The data indicated that YAN existed hepatoprotective activity against ALD via FXR activation. YAN improved the lipid homeostasis by decreasing hepatic lipogenesis and increasing fatty acid β-oxidation and lipoprotein lipolysis through modulating the related protein. Also, YAN ameliorated ethanol-induced cholestasis via inhibiting bile acid uptake transporter Ntcp and inducing bile acid efflux transporter Bsep and Mrp2 expression. Besides, YAN improved bile acid homeostasis via inducing Sult2a1 expression and inhibiting Cyp7a1 and Cyp8b1 expression. Furthermore, YAN attenuated ethanol-triggered hepatocyte damage by inhibiting cellular senescence marker P16, P21 and Hmga1 expression. Also, YAN alleviated ethanol-induced inflammation by down-regulating the inflammation-related gene IL-6, IL-1β and TNF-α expression. Notably, the protective effects of YAN were cancelled by FXR siRNA in vitro and FXR antagonist GS in vivo.

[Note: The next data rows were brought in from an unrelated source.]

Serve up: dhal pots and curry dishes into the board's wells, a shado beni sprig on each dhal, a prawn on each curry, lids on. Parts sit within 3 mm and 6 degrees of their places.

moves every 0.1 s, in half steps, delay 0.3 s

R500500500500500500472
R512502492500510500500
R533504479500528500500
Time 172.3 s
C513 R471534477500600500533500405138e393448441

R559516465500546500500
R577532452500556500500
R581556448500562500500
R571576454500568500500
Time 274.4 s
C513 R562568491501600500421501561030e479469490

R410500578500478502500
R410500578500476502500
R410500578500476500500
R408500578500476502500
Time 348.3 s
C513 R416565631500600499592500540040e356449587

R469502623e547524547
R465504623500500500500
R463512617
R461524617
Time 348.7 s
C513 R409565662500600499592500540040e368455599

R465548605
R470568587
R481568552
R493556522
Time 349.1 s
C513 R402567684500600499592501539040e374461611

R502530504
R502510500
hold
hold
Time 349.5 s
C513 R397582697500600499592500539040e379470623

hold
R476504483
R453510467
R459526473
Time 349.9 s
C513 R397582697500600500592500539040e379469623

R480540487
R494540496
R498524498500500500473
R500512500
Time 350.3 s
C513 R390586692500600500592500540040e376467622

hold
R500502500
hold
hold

YAN exerted significant hepatoprotective effects against liver injury triggered by ethanol via FXR-mediated target gene modulation.
酒精性肝病(ALD)是一种进行性疾病,从单纯性脂肪变性开始,但可进展为酒精性肝炎、纤维化、肝硬化,甚至肝细胞癌。ALD 的发病率正在上升,已成为全球医疗保健系统的沉重负担。不幸的是,目前尚无针对 ALD 的批准治疗药物。因此,开发有效的治疗方法迫在眉睫。许多针对 ALD 的分子靶标的作用能力正在研究中。法尼醇 X 受体(FXR)是配体激活转录因子超家族的成员,最近已被证明在 ALD 的发病机制和进展中起关键作用。
本研究旨在确定我们之前证明的 FXR 激动剂羊齿宁(YAN)是否对 ALD 具有肝保护作用,并进一步阐明其在体内和体外的作用机制。
采用 Lieber-Decarli 液体饮食建立酒精性肝病模型,并进行 YAN 治疗。
测定肝体比、体重、血清和肝生化指标。通过 H&E 和免疫组化染色评估肝组织病理学进展的缓解情况。采用 Western blot 和实时定量 PCR 显示 YAN 治疗 ALD 的缓解机制。
数据表明,YAN 通过激活 FXR 对 ALD 具有肝保护活性。YAN 通过调节相关蛋白,降低肝内脂质生成,增加脂肪酸β氧化和脂蛋白脂肪酶活性,改善脂质稳态。此外,YAN 通过抑制胆汁酸摄取转运体 Ntcp 并诱导胆汁酸外排转运体 Bsep 和 Mrp2 表达,改善乙醇诱导的胆汁淤积。此外,YAN 通过诱导 Sult2a1 表达和抑制 Cyp7a1 和 Cyp8b1 表达,改善胆汁酸稳态。此外,YAN 通过抑制细胞衰老标志物 P16、P21 和 Hmga1 表达,减轻乙醇引发的肝细胞损伤。此外,YAN 通过下调炎症相关基因 IL-6、IL-1β 和 TNF-α 的表达,减轻乙醇诱导的炎症。值得注意的是,体外 FXR siRNA 和体内 FXR 拮抗剂 GS 可消除 YAN 的保护作用。
YAN 通过 FXR 介导的靶基因调节,对乙醇引起的肝损伤发挥显著的肝保护作用。